Fatalities[10] (1979)
«Выживших нет». Таким был вердикт о «трагедии в Ларнаке», как её сразу стали называть, – выражение лингвистически куда более жестокое, чем «94 fatalities», фигурирующее в отчёте, которым инцидент был зарегистрирован в органах управления гражданской авиации.
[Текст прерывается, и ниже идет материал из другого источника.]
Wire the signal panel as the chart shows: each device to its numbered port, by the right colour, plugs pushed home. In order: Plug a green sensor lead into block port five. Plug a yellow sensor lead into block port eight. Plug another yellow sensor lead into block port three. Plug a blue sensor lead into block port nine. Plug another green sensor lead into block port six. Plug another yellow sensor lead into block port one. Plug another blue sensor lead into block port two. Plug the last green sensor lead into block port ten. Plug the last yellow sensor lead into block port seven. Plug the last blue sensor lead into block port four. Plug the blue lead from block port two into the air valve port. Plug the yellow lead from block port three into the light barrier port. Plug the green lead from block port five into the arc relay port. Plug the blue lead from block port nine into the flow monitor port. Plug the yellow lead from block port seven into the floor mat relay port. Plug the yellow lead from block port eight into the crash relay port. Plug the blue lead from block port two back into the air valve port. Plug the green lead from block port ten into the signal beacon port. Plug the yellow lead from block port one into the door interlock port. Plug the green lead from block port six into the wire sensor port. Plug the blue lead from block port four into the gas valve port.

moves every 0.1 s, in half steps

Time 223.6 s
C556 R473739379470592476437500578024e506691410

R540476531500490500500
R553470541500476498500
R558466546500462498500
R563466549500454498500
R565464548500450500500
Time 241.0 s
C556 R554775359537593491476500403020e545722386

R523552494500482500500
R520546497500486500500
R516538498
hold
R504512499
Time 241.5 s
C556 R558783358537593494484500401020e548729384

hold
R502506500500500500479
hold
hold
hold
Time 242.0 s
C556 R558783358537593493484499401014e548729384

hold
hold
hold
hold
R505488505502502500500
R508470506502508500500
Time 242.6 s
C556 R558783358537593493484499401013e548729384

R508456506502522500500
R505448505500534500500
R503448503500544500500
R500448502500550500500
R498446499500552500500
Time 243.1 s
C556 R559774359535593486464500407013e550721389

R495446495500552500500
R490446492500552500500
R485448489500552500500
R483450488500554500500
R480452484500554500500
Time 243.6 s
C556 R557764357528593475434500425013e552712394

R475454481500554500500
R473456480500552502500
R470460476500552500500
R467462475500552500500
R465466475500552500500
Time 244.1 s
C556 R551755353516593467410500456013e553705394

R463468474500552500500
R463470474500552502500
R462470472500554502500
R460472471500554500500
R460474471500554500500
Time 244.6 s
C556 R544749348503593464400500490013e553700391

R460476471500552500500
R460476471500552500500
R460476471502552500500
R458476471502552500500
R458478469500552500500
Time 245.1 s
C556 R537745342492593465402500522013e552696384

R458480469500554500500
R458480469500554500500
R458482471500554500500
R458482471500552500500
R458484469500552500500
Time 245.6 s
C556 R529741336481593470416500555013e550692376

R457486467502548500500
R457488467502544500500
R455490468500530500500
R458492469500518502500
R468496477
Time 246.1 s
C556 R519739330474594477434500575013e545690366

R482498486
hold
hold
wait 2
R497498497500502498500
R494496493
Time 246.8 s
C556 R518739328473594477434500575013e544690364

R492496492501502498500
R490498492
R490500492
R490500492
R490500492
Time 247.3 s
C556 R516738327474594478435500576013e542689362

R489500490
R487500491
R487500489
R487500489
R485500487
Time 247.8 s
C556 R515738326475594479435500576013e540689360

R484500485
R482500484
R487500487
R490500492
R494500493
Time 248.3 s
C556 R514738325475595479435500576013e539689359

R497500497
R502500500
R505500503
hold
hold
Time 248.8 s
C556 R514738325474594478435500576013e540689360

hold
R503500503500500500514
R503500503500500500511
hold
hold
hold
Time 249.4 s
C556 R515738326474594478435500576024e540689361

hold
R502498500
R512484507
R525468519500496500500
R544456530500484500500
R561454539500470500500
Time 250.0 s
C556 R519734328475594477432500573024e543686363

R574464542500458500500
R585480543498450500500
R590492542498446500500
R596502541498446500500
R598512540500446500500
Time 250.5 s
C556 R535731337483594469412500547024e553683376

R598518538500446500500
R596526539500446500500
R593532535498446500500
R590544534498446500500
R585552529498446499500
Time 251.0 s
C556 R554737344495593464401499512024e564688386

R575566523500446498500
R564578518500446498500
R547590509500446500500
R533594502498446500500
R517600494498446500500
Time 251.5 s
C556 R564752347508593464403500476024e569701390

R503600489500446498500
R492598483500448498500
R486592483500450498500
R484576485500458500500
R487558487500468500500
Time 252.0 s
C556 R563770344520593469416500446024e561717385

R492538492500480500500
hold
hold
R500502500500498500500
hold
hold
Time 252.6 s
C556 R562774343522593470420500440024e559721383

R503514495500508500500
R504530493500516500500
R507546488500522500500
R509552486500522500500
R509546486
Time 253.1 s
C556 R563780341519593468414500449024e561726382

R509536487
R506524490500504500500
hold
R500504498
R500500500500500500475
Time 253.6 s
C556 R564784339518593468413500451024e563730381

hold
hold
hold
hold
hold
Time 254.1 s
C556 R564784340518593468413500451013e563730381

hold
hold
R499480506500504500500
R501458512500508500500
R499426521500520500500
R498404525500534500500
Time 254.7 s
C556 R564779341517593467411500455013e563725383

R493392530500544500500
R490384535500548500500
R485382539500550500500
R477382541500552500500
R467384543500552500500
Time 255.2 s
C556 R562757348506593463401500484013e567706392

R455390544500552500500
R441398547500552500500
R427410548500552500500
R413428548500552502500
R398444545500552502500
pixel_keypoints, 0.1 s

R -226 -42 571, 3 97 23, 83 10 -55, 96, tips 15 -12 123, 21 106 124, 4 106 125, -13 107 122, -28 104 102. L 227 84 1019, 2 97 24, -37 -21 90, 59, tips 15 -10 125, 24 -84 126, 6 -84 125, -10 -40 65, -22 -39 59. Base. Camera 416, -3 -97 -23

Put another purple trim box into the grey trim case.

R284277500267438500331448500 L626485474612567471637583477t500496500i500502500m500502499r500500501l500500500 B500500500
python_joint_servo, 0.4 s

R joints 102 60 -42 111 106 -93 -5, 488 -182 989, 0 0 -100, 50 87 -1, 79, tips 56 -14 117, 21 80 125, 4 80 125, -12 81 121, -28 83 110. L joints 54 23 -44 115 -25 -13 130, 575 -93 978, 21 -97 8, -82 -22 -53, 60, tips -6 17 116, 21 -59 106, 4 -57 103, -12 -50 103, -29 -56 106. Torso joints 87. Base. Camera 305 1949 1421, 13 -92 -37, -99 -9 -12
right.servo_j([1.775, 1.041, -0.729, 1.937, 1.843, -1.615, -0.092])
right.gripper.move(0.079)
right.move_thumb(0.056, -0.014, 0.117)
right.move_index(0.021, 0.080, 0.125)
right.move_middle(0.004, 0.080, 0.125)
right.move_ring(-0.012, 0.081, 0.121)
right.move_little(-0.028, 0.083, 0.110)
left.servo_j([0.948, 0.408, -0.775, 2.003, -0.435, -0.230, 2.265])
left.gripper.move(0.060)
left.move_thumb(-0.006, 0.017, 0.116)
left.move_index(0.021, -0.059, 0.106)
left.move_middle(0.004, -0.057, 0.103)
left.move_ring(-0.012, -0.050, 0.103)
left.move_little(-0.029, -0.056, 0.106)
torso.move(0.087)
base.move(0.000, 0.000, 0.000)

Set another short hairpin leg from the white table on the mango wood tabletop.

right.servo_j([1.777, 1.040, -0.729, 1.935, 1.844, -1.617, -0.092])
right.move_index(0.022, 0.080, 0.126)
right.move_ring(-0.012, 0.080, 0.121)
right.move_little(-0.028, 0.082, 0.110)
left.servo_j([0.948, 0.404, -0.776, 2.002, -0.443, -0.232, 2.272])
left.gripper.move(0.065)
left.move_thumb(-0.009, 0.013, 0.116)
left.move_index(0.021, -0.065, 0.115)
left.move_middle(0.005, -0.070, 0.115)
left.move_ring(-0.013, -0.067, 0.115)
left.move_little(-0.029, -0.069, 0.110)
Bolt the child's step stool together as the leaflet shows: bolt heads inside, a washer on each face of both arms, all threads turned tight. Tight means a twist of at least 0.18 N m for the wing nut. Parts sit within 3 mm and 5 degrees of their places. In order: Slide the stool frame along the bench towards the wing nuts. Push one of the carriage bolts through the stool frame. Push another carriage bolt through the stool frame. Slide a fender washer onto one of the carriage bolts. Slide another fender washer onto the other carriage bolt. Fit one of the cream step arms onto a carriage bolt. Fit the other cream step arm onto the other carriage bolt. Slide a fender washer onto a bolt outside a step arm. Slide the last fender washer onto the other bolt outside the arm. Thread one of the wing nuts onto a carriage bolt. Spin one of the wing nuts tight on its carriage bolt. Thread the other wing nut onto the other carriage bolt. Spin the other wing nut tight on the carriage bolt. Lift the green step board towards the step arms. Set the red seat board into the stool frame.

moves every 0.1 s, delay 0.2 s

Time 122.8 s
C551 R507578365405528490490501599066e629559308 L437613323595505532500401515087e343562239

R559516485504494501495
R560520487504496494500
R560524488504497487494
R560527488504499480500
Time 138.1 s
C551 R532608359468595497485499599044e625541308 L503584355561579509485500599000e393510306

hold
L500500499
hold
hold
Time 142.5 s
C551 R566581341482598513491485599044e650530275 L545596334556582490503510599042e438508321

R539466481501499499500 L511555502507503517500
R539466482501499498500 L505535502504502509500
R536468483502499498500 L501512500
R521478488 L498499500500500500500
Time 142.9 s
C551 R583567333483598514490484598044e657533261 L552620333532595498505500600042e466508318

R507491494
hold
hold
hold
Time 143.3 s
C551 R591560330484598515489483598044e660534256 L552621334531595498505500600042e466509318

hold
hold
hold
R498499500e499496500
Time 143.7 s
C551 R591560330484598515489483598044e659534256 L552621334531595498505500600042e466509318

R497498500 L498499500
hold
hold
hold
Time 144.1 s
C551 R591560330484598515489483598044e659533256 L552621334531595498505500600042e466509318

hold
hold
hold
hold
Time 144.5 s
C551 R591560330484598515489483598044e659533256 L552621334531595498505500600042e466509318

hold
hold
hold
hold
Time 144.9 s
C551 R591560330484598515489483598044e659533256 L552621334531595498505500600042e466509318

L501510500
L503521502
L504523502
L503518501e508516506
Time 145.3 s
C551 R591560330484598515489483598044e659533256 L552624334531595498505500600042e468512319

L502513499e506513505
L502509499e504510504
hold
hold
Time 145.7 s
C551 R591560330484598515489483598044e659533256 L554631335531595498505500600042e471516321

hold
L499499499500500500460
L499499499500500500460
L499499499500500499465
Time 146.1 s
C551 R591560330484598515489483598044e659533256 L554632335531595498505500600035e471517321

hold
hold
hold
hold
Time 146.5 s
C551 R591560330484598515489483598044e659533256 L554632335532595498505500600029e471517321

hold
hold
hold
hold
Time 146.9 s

Поскольку самолёт поднялся в воздух из аэропорта Пизы, большинство этих fatalities были итальянцами, и, разумеется, все газеты и телеканалы очертя голову бросились освещать катастрофу; однако прочие fatalità (в другом значении этого слова – злая судьба, роковая случайность), немедленно потеснили её с заслуженных первых полос. Первым делом, спустя всего несколько часов, произошла ещё одна авиакатастрофа, причём из тех, от которых просто так не отмахнёшься – то есть самая серьёзная в истории Америки (в момент взлёта из чикагского аэропорта потерпел крушение DC-10 авиакомпании «Американ Эйрлайнз», 271 fatalities), и это сразу же привело к путанице, вызвав непреодолимый – по крайней мере, с точки зрения журналистики – соблазн смешать два аварии, слепить в единый комок ужаса, пусть даже в реальности у них не было ничего общего, кроме марки самолётов – разных, впрочем, моделей. Но куда сильнее внимание всей страны отвлёк случившийся всего через три дня арест Валерио Моруччи и Адрианы Фаранды, двух самых разыскиваемых членов итальянских «красных бригад». Ещё через пять дней состоялись досрочные политические выборы, в результате которых был сформирован восьмой состав республиканской Палаты депутатов, а ещё через неделю – первые выборы в Европарламент. Пока, Ларнака! Так что время, отведённое газетам на то, чтобы по горячим следам собрать подробности и свидетельства о трагедии, резко сократилось, и только это не позволило репортёрам добраться до Марко Карреры и Неназываемого, сошедших с самолёта прямо на взлётно-посадочной полосе. Повествование, попросту говоря, оборвалось чуть раньше. Основное внимание во всех статьях было уделено «загубленным жизням» – в первую очередь это касалось юных бойскаутов, направлявшихся на крупный международной слёт в замке Любляны, – но времени на дальнейшее расследование журналистам не хватило; по сути, они даже не успели рассказать, как по возвращении тел в Италию прошли похороны, или объявить об обнаружении на дне моря чёрного ящика, поскольку всего через два дня трагедия в Ларнаке постепенно начала скатываться в рубрику «Новости одной строкой», да и там отведённое ей пространство неумолимо сжималось.
Как сложилась бы жизнь Марко Карреры, будь у прессы время узнать, что он выжил в той катастрофе, и превратить его в публичную фигуру? Что бы случилось, прознай об этом власти? Но то, чего потрясённый до глубины души юноша ожидал с минуты, когда услышал о катастрофе: журналисты у дома, вызов в прокуратуру – так и не произошло. И если причины, по которым пресса слишком быстро переключила своё внимание на другие темы, вполне ясны, то почему ни Марко, ни Неназываемый не получили ни одного запроса из судебных органов и Главного управления гражданской авиации Министерства транспорта, так и осталось загадкой. В конце концов, пара двадцатилетних парней, сбежавших из самолёта всего за пару часов до того, как его поглотило море, да ещё в мрачную эпоху разгула терроризма, выглядели вполне серьёзной зацепкой, которую следовало как минимум проверить, – по крайней мере до тех пор, пока осмотр чёрного ящика не установил, что причиной катастрофы стал отказ оборудования. Однако ничего так и не произошло – одна из множества итальянских загадок, крохотная по сравнению с другими, но для будущего обоих молодых людей, несомненно, решающая.
Так что, оказавшись, к собственному удивлению, совершенно не замешанными в событии, к которому, по их предположениям, они всё-таки были причастны (поскольку и в самом деле были к нему причастны), ни тот, ни другой никому ничего не сказали. А помолчав два, три, четыре, пять дней, поняли, что не могут просто выйти и сообщить, что в последний момент сошли с самолёта. Впрочем, даже случись такое, им бы никто не поверил.